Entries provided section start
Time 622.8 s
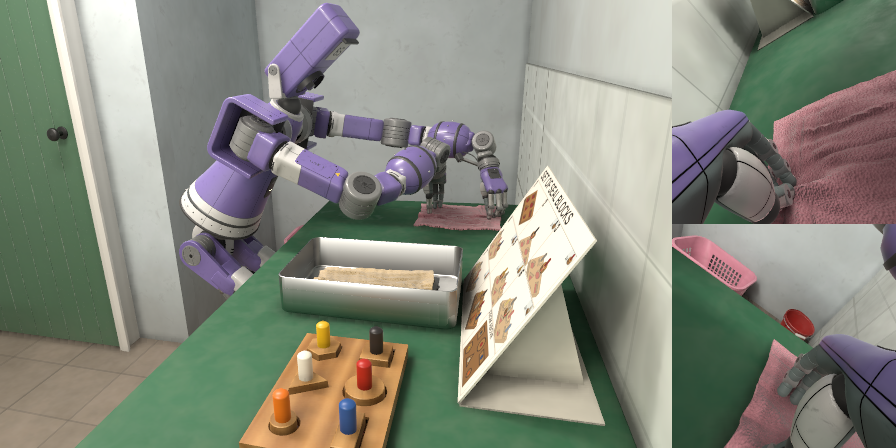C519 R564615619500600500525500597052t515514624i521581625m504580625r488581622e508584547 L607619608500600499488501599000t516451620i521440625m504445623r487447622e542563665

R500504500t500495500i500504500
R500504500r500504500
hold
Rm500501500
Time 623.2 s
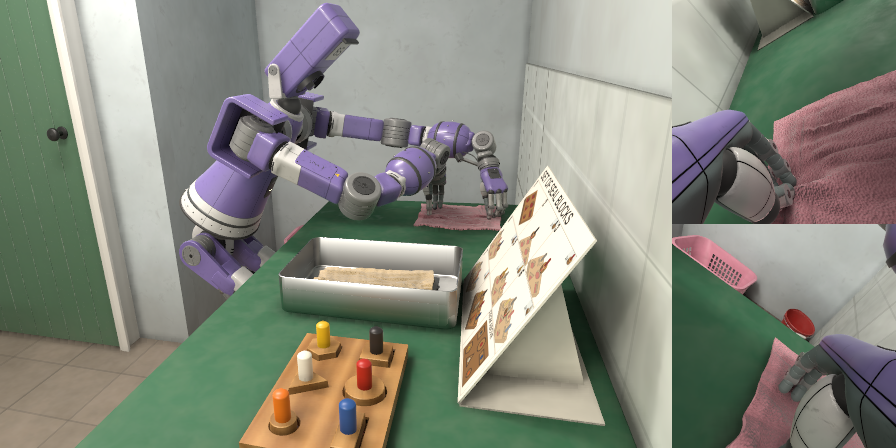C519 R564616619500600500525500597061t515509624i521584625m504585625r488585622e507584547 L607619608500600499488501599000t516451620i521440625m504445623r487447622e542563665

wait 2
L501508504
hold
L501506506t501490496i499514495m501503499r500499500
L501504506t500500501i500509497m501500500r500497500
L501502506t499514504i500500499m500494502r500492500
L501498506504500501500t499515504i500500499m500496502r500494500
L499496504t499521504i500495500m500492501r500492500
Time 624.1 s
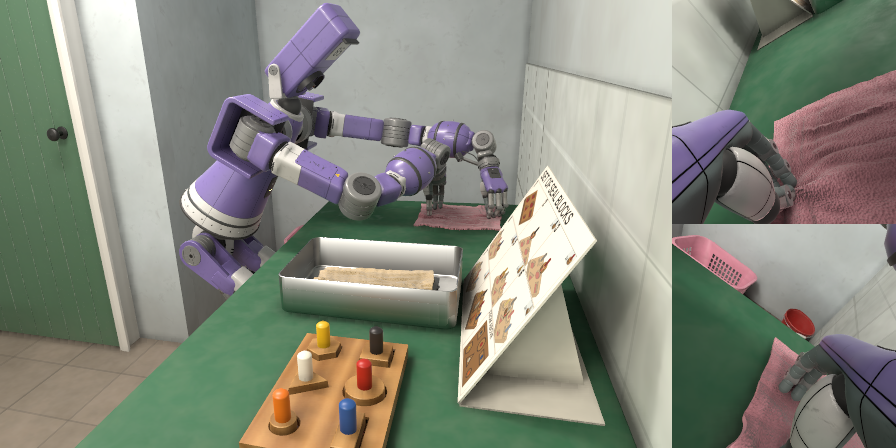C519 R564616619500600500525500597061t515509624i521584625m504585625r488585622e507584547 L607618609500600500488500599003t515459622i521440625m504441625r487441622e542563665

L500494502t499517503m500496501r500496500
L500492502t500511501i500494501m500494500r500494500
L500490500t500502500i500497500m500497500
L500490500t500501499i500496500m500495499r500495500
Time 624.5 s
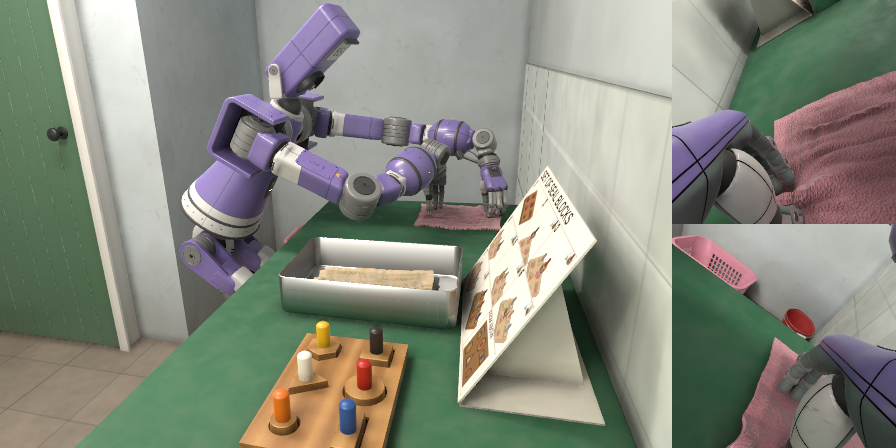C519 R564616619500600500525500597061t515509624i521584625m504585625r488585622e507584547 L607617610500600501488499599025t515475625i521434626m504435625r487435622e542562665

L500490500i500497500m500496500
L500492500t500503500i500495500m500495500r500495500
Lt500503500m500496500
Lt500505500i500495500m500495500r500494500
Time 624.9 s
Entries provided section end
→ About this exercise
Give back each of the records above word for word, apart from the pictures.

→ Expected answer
Time 622.8 s
C519 R564615619500600500525500597052t515514624i521581625m504580625r488581622e508584547 L607619608500600499488501599000t516451620i521440625m504445623r487447622e542563665

R500504500t500495500i500504500
R500504500r500504500
hold
Rm500501500
Time 623.2 s
C519 R564616619500600500525500597061t515509624i521584625m504585625r488585622e507584547 L607619608500600499488501599000t516451620i521440625m504445623r487447622e542563665

wait 2
L501508504
hold
L501506506t501490496i499514495m501503499r500499500
L501504506t500500501i500509497m501500500r500497500
L501502506t499514504i500500499m500494502r500492500
L501498506504500501500t499515504i500500499m500496502r500494500
L499496504t499521504i500495500m500492501r500492500
Time 624.1 s
C519 R564616619500600500525500597061t515509624i521584625m504585625r488585622e507584547 L607618609500600500488500599003t515459622i521440625m504441625r487441622e542563665

L500494502t499517503m500496501r500496500
L500492502t500511501i500494501m500494500r500494500
L500490500t500502500i500497500m500497500
L500490500t500501499i500496500m500495499r500495500
Time 624.5 s
C519 R564616619500600500525500597061t515509624i521584625m504585625r488585622e507584547 L607617610500600501488499599025t515475625i521434626m504435625r487435622e542562665

L500490500i500497500m500496500
L500492500t500503500i500495500m500495500r500495500
Lt500503500m500496500
Lt500505500i500495500m500495500r500494500
Time 624.9 s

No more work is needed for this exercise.